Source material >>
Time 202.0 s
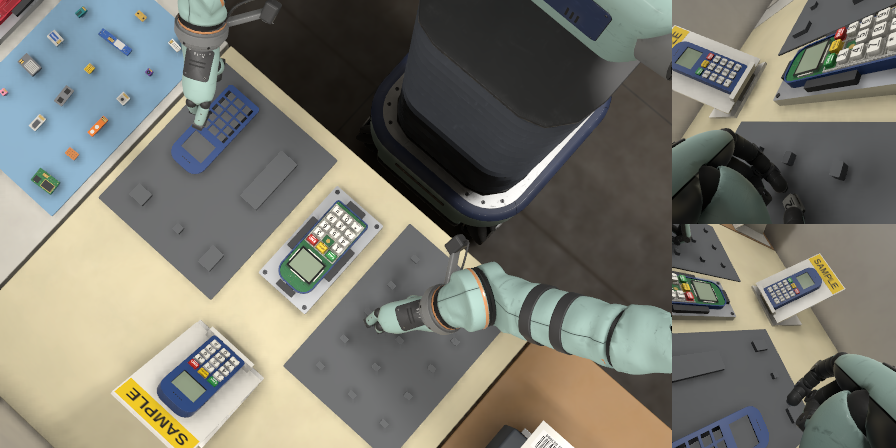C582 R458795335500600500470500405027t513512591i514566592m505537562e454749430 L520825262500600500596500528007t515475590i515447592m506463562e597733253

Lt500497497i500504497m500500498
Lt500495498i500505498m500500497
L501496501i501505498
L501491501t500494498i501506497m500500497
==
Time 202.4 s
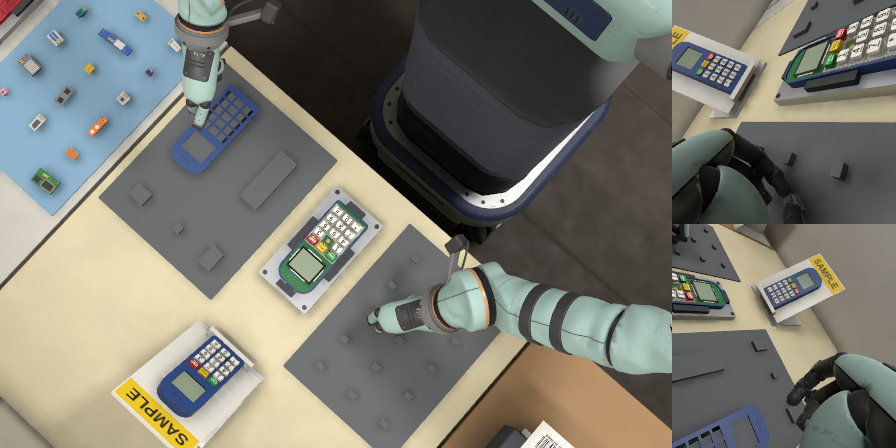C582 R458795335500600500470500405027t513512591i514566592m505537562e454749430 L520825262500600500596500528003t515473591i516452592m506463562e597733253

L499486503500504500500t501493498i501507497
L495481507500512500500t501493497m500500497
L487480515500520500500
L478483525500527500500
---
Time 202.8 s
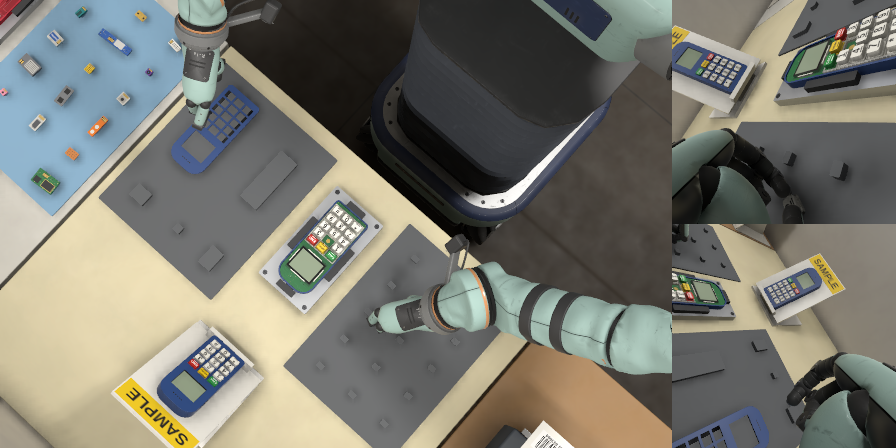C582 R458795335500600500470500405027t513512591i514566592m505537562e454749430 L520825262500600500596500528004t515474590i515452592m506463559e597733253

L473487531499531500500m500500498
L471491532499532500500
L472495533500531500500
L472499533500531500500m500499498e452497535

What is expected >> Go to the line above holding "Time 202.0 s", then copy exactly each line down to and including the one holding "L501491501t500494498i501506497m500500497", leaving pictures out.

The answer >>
Time 202.0 s
C582 R458795335500600500470500405027t513512591i514566592m505537562e454749430 L520825262500600500596500528007t515475590i515447592m506463562e597733253

Lt500497497i500504497m500500498
Lt500495498i500505498m500500497
L501496501i501505498
L501491501t500494498i501506497m500500497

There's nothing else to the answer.